Shifts the bit in each section to the right by 1 bit
Then, the bit that arrives as the least significant bit of the first section
Is used, the highest rank of the preceding section for other sections
Bits are buffered and the least significant bit of the other
Binary encoded, with steps stored in position
The transmitter that transmits the spread sequence
How to gather. 2. Correlation results obtained for each interval are summed and then a maximum search is performed over all summed correlation results.
The method of claim 1, wherein the method is performed. 3. The number of sections having a preset length is k = 3.
3. The method according to claim 1, wherein the chip length is 2 and the chip length of the section is n = 32. 4. A device for carrying out the method according to claim 1.
A first memory, and a local memory in the first memory.

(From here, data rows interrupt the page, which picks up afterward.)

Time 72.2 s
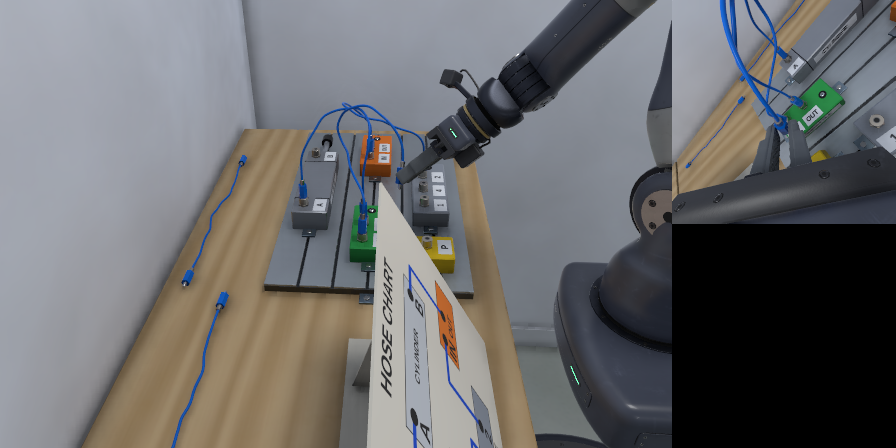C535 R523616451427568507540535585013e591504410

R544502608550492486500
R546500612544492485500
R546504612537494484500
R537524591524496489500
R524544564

The interval of the spreading sequence generated in is stored,
Having a second memory and receiving at the second memory
The spread spectrum sequence section is stored and is used for serial accommodation of the received signal sequence.
A shift register coupled back to the shift register
Is connected to the output side of the second data memory in parallel on the input side.
Said second data memory connected in parallel on the output side
Is connected to the input side of and receives a section of the locally generated spreading sequence.
Has a comparator for comparing the intervals of the spread sequence
The method according to claim 1, characterized in that
Device. 5. An adder is present on the output side of the comparator, and as a result, the logical values generated at the coincident bit positions in the bit-by-bit comparison are summed up, and the adder is a cascade of 2-bit adders. 5. An apparatus as claimed in claim 4, characterized in that the output side of each of the two adders is connected to the input side of a subsequent adder.